The proceeds from the program will be reinvested in a transparent way back into projects that reduce greenhouse gas pollution and help businesses remain competitive. These actions will protect the air we breathe, the water we drink and the health of our children and grandchildren.

Financial Impacts of Climate Change

Climate change is already costing the people of Ontario -- it has devastated communities, damaged homes, businesses and crops and increased insurance costs. The 2013 ice storm alone resulted in $200 million in insurance payouts and severe floods in the GTA resulted in nearly $1 billion in damages. The National Round Table on the Environment and the Economy estimated that the economic costs of climate change in Canada would rise from around $5 billion annually in 2020 to between $21 billion and $43 billion annually by 2050.

Carbon Pricing in Other Jurisdictions

As of May 2014, 39 national and 23 sub-national jurisdictions were implementing or were scheduled to implement carbon pricing, and another 27 jurisdictions were considering carbon pricing. Carbon pricing is already in place in jurisdictions that are responsible for more than 22 percent of global emissions.

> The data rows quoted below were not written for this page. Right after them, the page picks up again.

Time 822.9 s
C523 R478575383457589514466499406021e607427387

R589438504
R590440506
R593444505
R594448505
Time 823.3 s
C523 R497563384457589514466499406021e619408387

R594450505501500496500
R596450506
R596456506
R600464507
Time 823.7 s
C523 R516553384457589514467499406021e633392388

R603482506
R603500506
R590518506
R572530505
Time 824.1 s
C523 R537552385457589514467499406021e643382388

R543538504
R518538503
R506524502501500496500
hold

In British Columbia, five years after a carbon price was first implemented, fossil fuel use had decreased by 17 per cent and the province's economy had outperformed the economy of other provinces.

A report by the University of California Berkeley estimated that cap and trade will add 2.6 cents per litre to the price of gasoline. However, the California Air and Resources Board expects that the amount the average person spends on fuels will decrease from $1,400 to $1,000 by 2020 as a result of improved vehicle fuel efficiency and other measures to reduce fuel use.

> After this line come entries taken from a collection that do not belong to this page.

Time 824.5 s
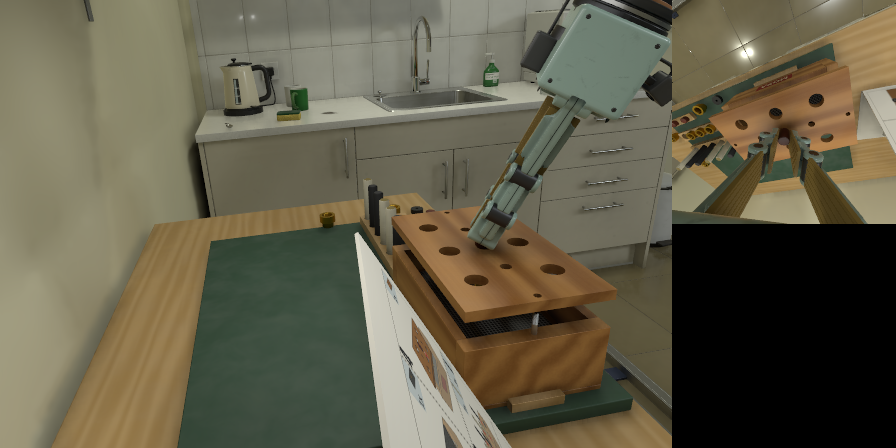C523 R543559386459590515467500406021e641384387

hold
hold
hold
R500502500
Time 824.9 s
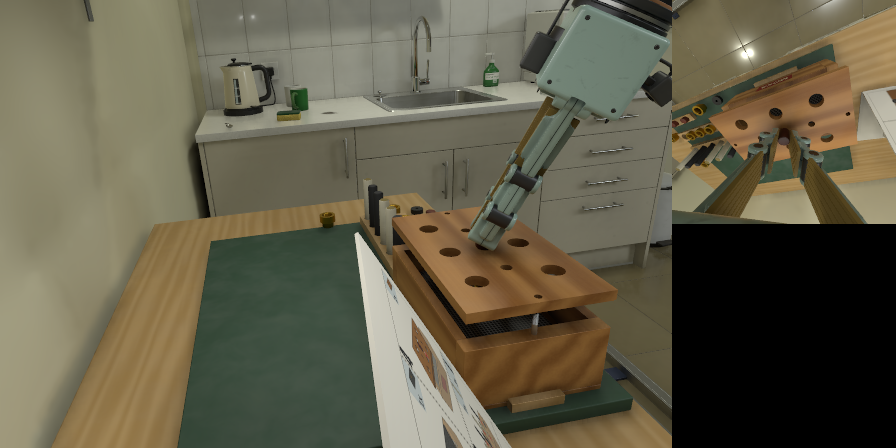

In Québec, estimates by government and the oil industry range from 2-3.5 cents per litre on the cost of gasoline.

Ontario first joined the Western Climate Initiative in 2008. Ontario intends to link its market with North America's largest cap and trade system currently in place in California and Québec. In the coming months, Ontario will work closely with both jurisdictions to align its market.

Cap and trade is one of many actions Ontario needs to take to fight climate change. The province will release a strong, forward-looking climate change strategy and action plan to reach its 2020 pollution reduction goal, informed by a recent comprehensive province-wide consultation, including in-person discussions attended by more than 1,500 people, more than 300 ideas and 31,000 votes submitted through a new online consultation tool and over 420 comments on the Climate Change Discussion Paper.